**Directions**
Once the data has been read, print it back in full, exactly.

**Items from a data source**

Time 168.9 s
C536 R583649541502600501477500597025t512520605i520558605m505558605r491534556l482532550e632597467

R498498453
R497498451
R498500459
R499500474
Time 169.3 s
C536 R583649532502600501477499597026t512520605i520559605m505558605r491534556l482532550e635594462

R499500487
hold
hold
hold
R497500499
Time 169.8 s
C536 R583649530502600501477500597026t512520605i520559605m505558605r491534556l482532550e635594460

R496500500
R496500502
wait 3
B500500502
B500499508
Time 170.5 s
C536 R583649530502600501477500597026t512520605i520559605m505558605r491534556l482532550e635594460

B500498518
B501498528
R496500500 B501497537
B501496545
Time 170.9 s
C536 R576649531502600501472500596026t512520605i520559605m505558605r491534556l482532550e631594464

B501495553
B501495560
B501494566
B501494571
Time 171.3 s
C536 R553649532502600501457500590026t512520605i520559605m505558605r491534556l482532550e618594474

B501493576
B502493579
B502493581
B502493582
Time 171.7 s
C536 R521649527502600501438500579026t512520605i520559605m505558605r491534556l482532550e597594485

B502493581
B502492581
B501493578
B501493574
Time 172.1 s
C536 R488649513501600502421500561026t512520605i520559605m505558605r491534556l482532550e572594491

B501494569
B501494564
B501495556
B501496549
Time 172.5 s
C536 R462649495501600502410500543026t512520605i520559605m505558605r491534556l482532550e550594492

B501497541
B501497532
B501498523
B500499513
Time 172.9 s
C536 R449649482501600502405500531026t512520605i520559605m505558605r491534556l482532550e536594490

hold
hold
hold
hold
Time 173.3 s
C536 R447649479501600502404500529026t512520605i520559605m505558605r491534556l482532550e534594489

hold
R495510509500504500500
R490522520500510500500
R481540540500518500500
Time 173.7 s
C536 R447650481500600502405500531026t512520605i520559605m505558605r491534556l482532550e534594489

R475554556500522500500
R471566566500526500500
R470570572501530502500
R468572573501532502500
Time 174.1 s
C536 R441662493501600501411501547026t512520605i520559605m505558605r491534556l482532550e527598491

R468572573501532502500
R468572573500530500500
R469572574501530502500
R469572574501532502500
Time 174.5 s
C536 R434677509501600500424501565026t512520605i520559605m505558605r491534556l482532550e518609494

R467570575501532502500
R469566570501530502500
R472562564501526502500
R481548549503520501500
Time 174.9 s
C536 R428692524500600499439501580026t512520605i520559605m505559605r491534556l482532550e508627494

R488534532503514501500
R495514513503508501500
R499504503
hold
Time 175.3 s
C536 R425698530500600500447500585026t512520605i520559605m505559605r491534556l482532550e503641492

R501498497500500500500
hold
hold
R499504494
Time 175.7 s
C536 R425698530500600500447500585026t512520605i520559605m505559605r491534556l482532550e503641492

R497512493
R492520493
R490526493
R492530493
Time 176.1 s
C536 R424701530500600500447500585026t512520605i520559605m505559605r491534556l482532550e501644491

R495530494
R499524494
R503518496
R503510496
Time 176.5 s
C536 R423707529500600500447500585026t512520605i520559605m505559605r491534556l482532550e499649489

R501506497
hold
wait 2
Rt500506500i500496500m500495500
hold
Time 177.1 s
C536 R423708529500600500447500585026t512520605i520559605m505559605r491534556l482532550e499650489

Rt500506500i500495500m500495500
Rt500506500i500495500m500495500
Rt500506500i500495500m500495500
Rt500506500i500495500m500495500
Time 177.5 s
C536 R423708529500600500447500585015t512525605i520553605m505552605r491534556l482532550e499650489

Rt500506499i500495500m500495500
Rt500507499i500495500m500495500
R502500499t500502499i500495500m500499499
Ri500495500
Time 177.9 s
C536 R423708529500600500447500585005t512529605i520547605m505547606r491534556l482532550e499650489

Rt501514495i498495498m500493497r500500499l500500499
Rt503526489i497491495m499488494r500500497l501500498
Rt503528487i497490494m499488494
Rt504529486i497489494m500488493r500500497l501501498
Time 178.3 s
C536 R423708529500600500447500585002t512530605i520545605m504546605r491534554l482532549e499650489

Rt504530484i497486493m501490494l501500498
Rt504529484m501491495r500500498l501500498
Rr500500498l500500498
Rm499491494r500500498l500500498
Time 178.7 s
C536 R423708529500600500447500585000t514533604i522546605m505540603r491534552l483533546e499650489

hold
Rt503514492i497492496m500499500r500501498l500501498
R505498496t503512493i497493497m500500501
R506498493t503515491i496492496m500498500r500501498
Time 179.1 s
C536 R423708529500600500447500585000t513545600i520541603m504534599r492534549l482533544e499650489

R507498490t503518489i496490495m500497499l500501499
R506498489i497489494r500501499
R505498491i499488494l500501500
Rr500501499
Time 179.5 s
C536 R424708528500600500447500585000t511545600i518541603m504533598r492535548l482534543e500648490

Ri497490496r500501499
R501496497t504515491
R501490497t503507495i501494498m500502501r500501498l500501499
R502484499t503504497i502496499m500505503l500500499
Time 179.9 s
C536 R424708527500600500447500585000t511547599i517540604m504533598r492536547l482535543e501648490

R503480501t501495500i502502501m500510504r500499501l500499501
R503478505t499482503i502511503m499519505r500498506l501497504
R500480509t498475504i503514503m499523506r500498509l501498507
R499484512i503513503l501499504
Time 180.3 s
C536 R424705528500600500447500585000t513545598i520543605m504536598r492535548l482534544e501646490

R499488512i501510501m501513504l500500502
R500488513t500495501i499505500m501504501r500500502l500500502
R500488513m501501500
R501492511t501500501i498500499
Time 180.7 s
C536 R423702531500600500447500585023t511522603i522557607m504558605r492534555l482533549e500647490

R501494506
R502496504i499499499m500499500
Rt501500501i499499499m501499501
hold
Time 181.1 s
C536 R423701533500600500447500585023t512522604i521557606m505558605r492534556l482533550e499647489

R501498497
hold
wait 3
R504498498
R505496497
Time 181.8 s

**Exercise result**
Time 168.9 s
C536 R583649541502600501477500597025t512520605i520558605m505558605r491534556l482532550e632597467

R498498453
R497498451
R498500459
R499500474
Time 169.3 s
C536 R583649532502600501477499597026t512520605i520559605m505558605r491534556l482532550e635594462

R499500487
hold
hold
hold
R497500499
Time 169.8 s
C536 R583649530502600501477500597026t512520605i520559605m505558605r491534556l482532550e635594460

R496500500
R496500502
wait 3
B500500502
B500499508
Time 170.5 s
C536 R583649530502600501477500597026t512520605i520559605m505558605r491534556l482532550e635594460

B500498518
B501498528
R496500500 B501497537
B501496545
Time 170.9 s
C536 R576649531502600501472500596026t512520605i520559605m505558605r491534556l482532550e631594464

B501495553
B501495560
B501494566
B501494571
Time 171.3 s
C536 R553649532502600501457500590026t512520605i520559605m505558605r491534556l482532550e618594474

B501493576
B502493579
B502493581
B502493582
Time 171.7 s
C536 R521649527502600501438500579026t512520605i520559605m505558605r491534556l482532550e597594485

B502493581
B502492581
B501493578
B501493574
Time 172.1 s
C536 R488649513501600502421500561026t512520605i520559605m505558605r491534556l482532550e572594491

B501494569
B501494564
B501495556
B501496549
Time 172.5 s
C536 R462649495501600502410500543026t512520605i520559605m505558605r491534556l482532550e550594492

B501497541
B501497532
B501498523
B500499513
Time 172.9 s
C536 R449649482501600502405500531026t512520605i520559605m505558605r491534556l482532550e536594490

hold
hold
hold
hold
Time 173.3 s
C536 R447649479501600502404500529026t512520605i520559605m505558605r491534556l482532550e534594489

hold
R495510509500504500500
R490522520500510500500
R481540540500518500500
Time 173.7 s
C536 R447650481500600502405500531026t512520605i520559605m505558605r491534556l482532550e534594489

R475554556500522500500
R471566566500526500500
R470570572501530502500
R468572573501532502500
Time 174.1 s
C536 R441662493501600501411501547026t512520605i520559605m505558605r491534556l482532550e527598491

R468572573501532502500
R468572573500530500500
R469572574501530502500
R469572574501532502500
Time 174.5 s
C536 R434677509501600500424501565026t512520605i520559605m505558605r491534556l482532550e518609494

R467570575501532502500
R469566570501530502500
R472562564501526502500
R481548549503520501500
Time 174.9 s
C536 R428692524500600499439501580026t512520605i520559605m505559605r491534556l482532550e508627494

R488534532503514501500
R495514513503508501500
R499504503
hold
Time 175.3 s
C536 R425698530500600500447500585026t512520605i520559605m505559605r491534556l482532550e503641492

R501498497500500500500
hold
hold
R499504494
Time 175.7 s
C536 R425698530500600500447500585026t512520605i520559605m505559605r491534556l482532550e503641492

R497512493
R492520493
R490526493
R492530493
Time 176.1 s
C536 R424701530500600500447500585026t512520605i520559605m505559605r491534556l482532550e501644491

R495530494
R499524494
R503518496
R503510496
Time 176.5 s
C536 R423707529500600500447500585026t512520605i520559605m505559605r491534556l482532550e499649489

R501506497
hold
wait 2
Rt500506500i500496500m500495500
hold
Time 177.1 s
C536 R423708529500600500447500585026t512520605i520559605m505559605r491534556l482532550e499650489

Rt500506500i500495500m500495500
Rt500506500i500495500m500495500
Rt500506500i500495500m500495500
Rt500506500i500495500m500495500
Time 177.5 s
C536 R423708529500600500447500585015t512525605i520553605m505552605r491534556l482532550e499650489

Rt500506499i500495500m500495500
Rt500507499i500495500m500495500
R502500499t500502499i500495500m500499499
Ri500495500
Time 177.9 s
C536 R423708529500600500447500585005t512529605i520547605m505547606r491534556l482532550e499650489

Rt501514495i498495498m500493497r500500499l500500499
Rt503526489i497491495m499488494r500500497l501500498
Rt503528487i497490494m499488494
Rt504529486i497489494m500488493r500500497l501501498
Time 178.3 s
C536 R423708529500600500447500585002t512530605i520545605m504546605r491534554l482532549e499650489

Rt504530484i497486493m501490494l501500498
Rt504529484m501491495r500500498l501500498
Rr500500498l500500498
Rm499491494r500500498l500500498
Time 178.7 s
C536 R423708529500600500447500585000t514533604i522546605m505540603r491534552l483533546e499650489

hold
Rt503514492i497492496m500499500r500501498l500501498
R505498496t503512493i497493497m500500501
R506498493t503515491i496492496m500498500r500501498
Time 179.1 s
C536 R423708529500600500447500585000t513545600i520541603m504534599r492534549l482533544e499650489

R507498490t503518489i496490495m500497499l500501499
R506498489i497489494r500501499
R505498491i499488494l500501500
Rr500501499
Time 179.5 s
C536 R424708528500600500447500585000t511545600i518541603m504533598r492535548l482534543e500648490

Ri497490496r500501499
R501496497t504515491
R501490497t503507495i501494498m500502501r500501498l500501499
R502484499t503504497i502496499m500505503l500500499
Time 179.9 s
C536 R424708527500600500447500585000t511547599i517540604m504533598r492536547l482535543e501648490

R503480501t501495500i502502501m500510504r500499501l500499501
R503478505t499482503i502511503m499519505r500498506l501497504
R500480509t498475504i503514503m499523506r500498509l501498507
R499484512i503513503l501499504
Time 180.3 s
C536 R424705528500600500447500585000t513545598i520543605m504536598r492535548l482534544e501646490

R499488512i501510501m501513504l500500502
R500488513t500495501i499505500m501504501r500500502l500500502
R500488513m501501500
R501492511t501500501i498500499
Time 180.7 s
C536 R423702531500600500447500585023t511522603i522557607m504558605r492534555l482533549e500647490

R501494506
R502496504i499499499m500499500
Rt501500501i499499499m501499501
hold
Time 181.1 s
C536 R423701533500600500447500585023t512522604i521557606m505558605r492534556l482533550e499647489

R501498497
hold
wait 3
R504498498
R505496497
Time 181.8 s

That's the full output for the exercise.